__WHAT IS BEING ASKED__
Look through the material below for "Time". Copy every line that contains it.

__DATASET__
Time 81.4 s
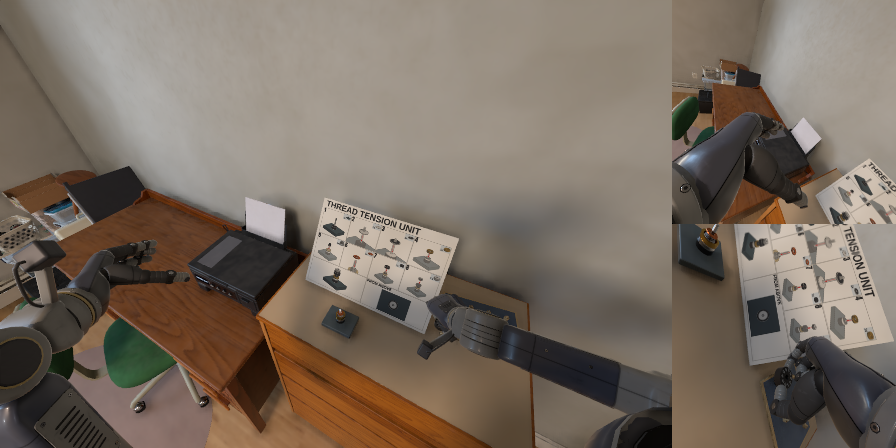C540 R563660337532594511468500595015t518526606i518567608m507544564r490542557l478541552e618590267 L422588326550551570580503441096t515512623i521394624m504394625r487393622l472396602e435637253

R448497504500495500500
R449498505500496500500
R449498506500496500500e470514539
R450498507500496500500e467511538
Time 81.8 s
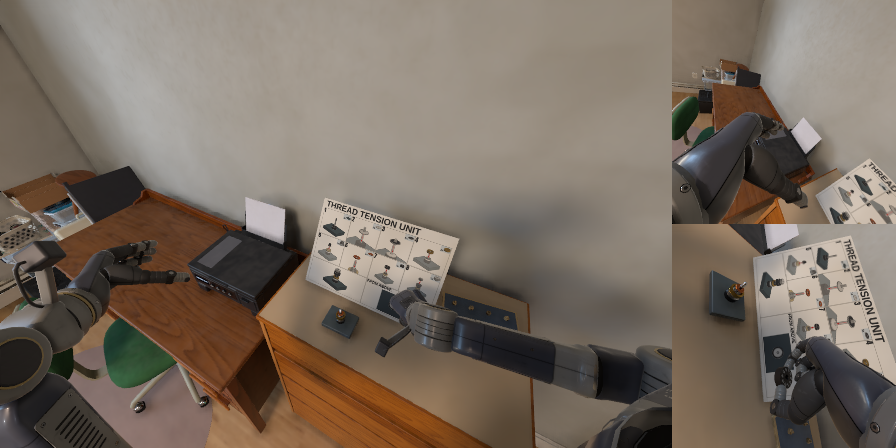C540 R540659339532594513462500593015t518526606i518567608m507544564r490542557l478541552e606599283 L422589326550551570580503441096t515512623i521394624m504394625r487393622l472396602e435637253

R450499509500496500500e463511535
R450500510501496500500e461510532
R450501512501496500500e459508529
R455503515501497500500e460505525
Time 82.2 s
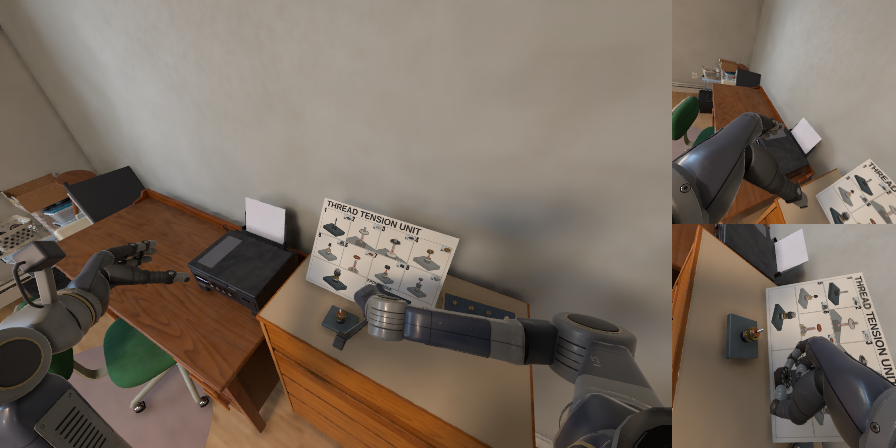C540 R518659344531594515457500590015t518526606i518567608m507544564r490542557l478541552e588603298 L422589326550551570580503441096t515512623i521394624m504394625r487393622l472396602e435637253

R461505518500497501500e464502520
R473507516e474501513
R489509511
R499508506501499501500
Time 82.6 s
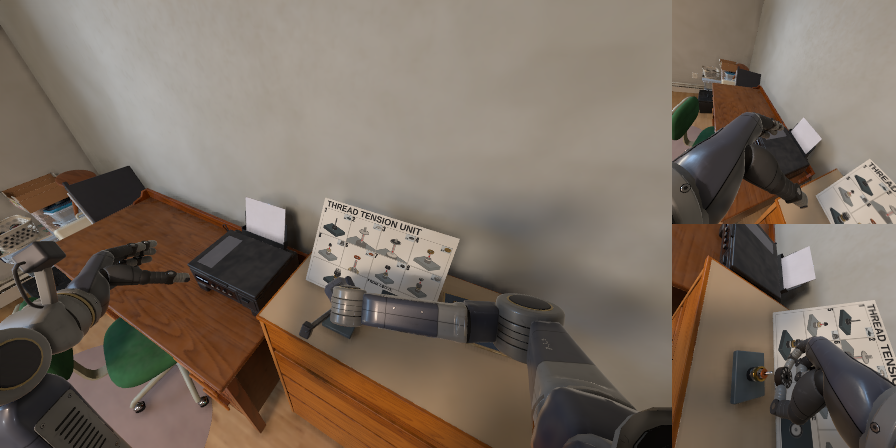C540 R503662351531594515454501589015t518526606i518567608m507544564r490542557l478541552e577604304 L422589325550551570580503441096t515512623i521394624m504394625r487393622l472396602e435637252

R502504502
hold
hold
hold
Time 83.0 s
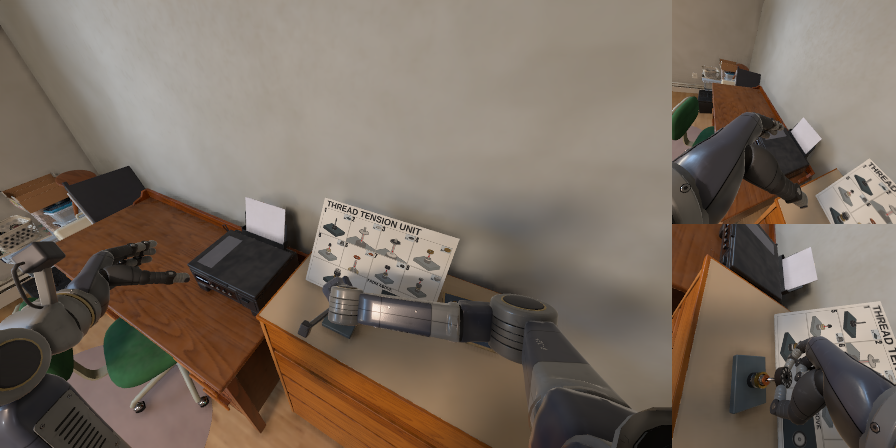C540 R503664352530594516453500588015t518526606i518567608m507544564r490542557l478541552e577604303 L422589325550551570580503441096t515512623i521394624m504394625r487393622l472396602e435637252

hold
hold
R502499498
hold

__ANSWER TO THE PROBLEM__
Time 81.4 s
Time 81.8 s
Time 82.2 s
Time 82.6 s
Time 83.0 s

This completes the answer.